Debía estar soñando, pensó Sandler. Una pesadilla como cualquier otra, de esas en las que te despertás varias veces antes de salir. Se mojó la cara con el chorro exiguo de agua. Cayó en el lugar común de pellizcarse. Pero no. Estaba despierto, aunque en ese momento hubiese preferido estar muerto. “Tiene que ser esa medicación que me recetó Usandivaras para la depresión”, se dijo.

—¿Todo bien, presidente?

El hombre mal afeitado ya estaba del otro lado de la puerta. Claramente, no pensaba dejarlo en paz. Como no respondió, el hombre golpeó la puerta.

—Sí, sí, todo bien, ya salgo.

Sandler volvió a mirarse al espejo, se acomodó el pelo y, tapándose la boca con la mano, olió su aliento. Sobre la mesada encontró un tubo de pasta de dientes y se hizo un buche. Se bajó la bragueta y orinó. Al salir, casi se choca con su perseguidor.

—Ya le tengo listo el café con unas medialunas, presidente, se lo acerco ahora mismo. La Primera Dama ya está desayunando.

Sandler asintió y enfiló hacia la cabina. ¿Por qué le hacía caso? Quiso abrir la puerta del avión y tirarse.

—Buen día, mi amor. ¿Pudiste descansar? —le preguntó la joven de labios gruesos. Sin antifaz, era inconfundible.

Sandler acomodó su cuerpo blando y pesado en el asiento, y le echó una mirada a la mujer de pelo castaño claro, casi rubio, de ojos verdes, labios pulposos y nariz operada. Era más linda en persona, con el pelo atado así nomás, sin maquillaje.

—¿Qué mirás? —le preguntó ella.

—Hoy es sábado, ¿no?

—¿Qué te pasa?

—No sé cómo explicarlo. Es como si me hubiera despertado en el cuerpo de otra persona. ¿Vos me ves igual que siempre?

Antes de que ella pudiera responder, el hombre que lo había despertado le acercó un par de medias. Orillaba los 40 años, con pelo que no hace tanto había sido negro. Su sonrisa era servicial.

—De Ezeiza vamos directo a Olivos. Margarita ya tiene todo listo, como siempre. Esta tarde sólo un par de cosas y enseguida ya queda libre.

—Margarita…

Sandler dimensionó en aquel nombre la brutal circunstancia en la que se encontraba.

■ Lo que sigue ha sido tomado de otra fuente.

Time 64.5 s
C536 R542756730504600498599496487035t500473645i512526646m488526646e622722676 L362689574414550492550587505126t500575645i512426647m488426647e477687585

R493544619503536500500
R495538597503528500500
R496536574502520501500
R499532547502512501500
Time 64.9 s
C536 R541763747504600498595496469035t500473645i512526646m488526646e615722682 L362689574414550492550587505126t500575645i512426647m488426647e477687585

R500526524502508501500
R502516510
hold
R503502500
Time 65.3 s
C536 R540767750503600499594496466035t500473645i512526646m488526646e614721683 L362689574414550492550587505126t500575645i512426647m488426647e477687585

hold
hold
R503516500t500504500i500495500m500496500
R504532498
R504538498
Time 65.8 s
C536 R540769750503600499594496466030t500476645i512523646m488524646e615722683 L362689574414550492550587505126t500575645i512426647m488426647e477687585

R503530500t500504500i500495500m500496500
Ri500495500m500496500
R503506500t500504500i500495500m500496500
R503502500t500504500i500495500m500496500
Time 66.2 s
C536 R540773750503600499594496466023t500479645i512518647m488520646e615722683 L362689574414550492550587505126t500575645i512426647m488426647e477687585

No escondió su mirada alucinada.

—Sí, lo espera en Olivos con todo organizado, como siempre —respondió su secretario privado.

—Pedro, por favor, que termine rápido. El viaje fue agotador —dijo ella.

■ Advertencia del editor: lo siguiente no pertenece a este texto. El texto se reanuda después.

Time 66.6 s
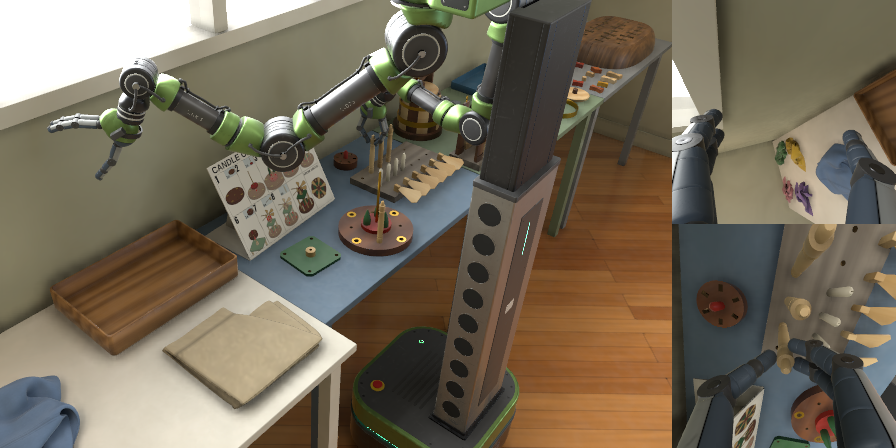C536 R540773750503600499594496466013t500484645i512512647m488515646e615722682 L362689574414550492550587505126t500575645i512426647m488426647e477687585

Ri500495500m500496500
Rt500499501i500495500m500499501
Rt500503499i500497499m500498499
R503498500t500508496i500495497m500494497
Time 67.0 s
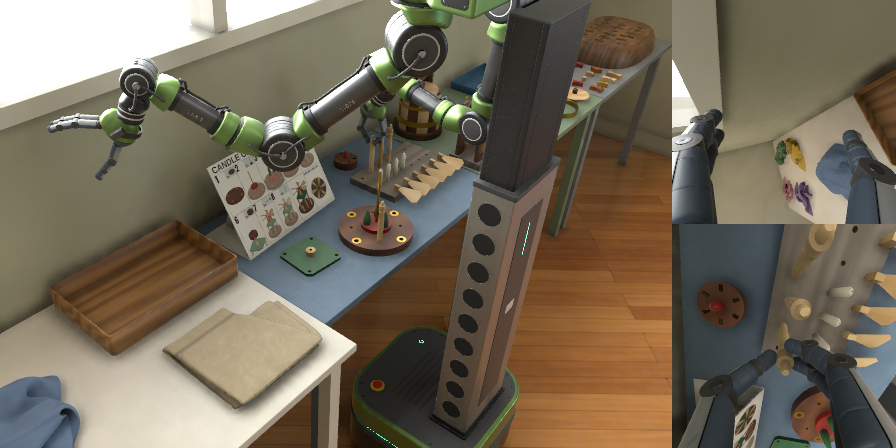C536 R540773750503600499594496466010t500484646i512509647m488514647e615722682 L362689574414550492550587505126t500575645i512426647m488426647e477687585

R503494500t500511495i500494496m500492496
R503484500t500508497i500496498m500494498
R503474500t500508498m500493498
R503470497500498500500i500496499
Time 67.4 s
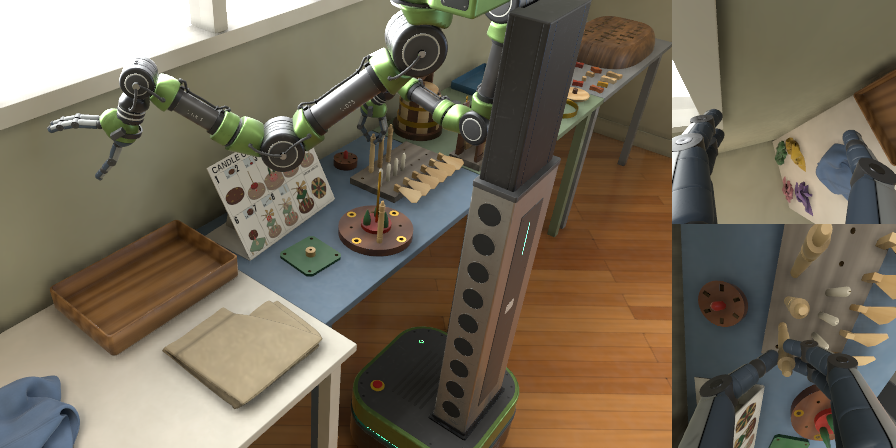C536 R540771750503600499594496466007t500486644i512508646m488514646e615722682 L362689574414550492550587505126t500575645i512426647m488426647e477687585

—Sí, Eugenia, no se preocupe. Tiene sólo un almuerzo con el jefe de Gabinete y el ministro de Economía para que lo pongan al corriente de lo sucedido durante su viaje. Después hay programada una rueda de prensa, a las dos, y ya lo dejamos en paz hasta el lunes.

Sandler miró perplejo su taza de café. Sufría de acidez.

—Pedro, ¿no me trae un té en vez de este café? Con un chorrito de leche.

—¿Desde cuándo tomás té para el desayuno? —preguntó Eugenia.

El secretario también se quedó mirándolo unos segundos, luego retiró la taza de la bandeja y regresó con el té.

Sandler intentó reconstruir el camino que lo había llevado hasta ahí. Recordaba haberse despedido de Marina, su mujer, en la casa de Melián y Sucre, y que Ernesto, su hijo mayor, lo llevó a Ezeiza. Se había embarcado en un vuelo de American Airlines, directo a Nueva York y, al aterrizar, se había tomado un taxi hasta Yale, donde lo esperaba su amigo Raúl. A partir de ahí, todo se borroneaba. Creía recordar despedirse de Raúl y haber intentado retomar una biografía sobre Albert Speer.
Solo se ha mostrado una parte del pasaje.